Lorsque la plaque traverse la frontière vers environ 660 kilomètres, la ringwoodite se décompose en minéraux du manteau inférieur qui retiennent très peu d’eau. L’excès d’eau forme alors de petites poches de fusion qui ont tendance à s’accumuler ou à remonter, plutôt qu’à être entraînées plus profondément. Seules quelques phases hydratées très stables et riches en aluminium peuvent transporter une quantité limitée d’eau encore plus bas.

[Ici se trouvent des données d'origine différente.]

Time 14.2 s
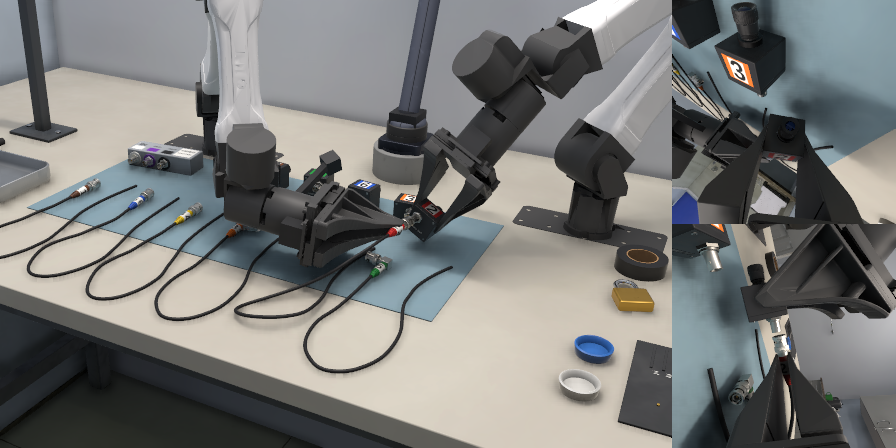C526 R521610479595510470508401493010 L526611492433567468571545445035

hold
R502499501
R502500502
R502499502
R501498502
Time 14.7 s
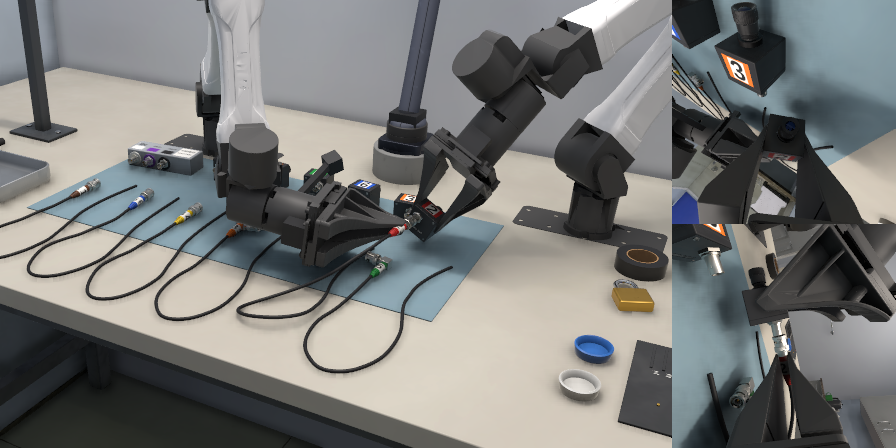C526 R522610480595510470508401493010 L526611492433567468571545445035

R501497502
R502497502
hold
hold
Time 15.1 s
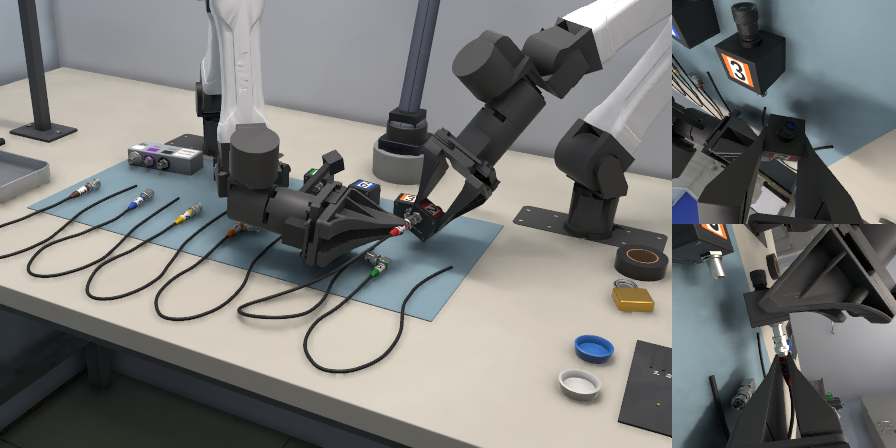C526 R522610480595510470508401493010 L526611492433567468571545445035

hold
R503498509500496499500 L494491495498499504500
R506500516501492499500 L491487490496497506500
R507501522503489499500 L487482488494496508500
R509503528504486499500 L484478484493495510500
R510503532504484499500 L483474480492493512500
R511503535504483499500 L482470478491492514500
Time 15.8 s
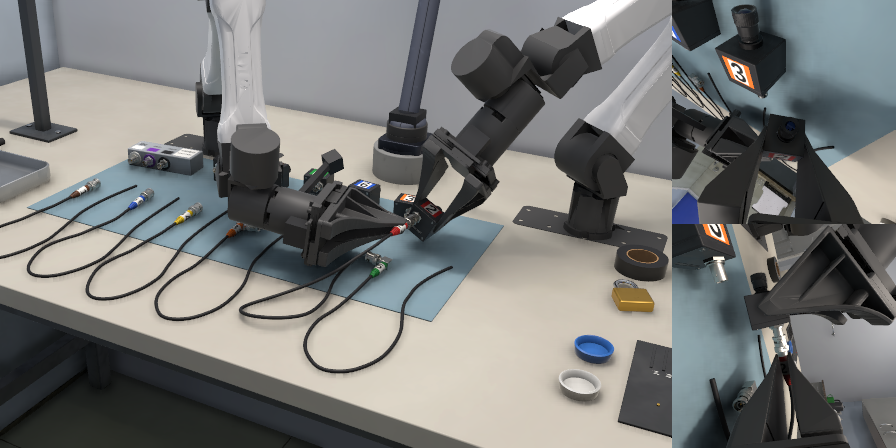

Globalement, l’étude conclut que la zone de transition du manteau agit davantage comme un obstacle que comme une voie d’accès pour le transport profond de l’eau : le wadsleyite et la ringwoodite y piègent la majeure partie de l’eau, et le recyclage à grande échelle de l’eau océanique vers le manteau inférieur est probablement modeste.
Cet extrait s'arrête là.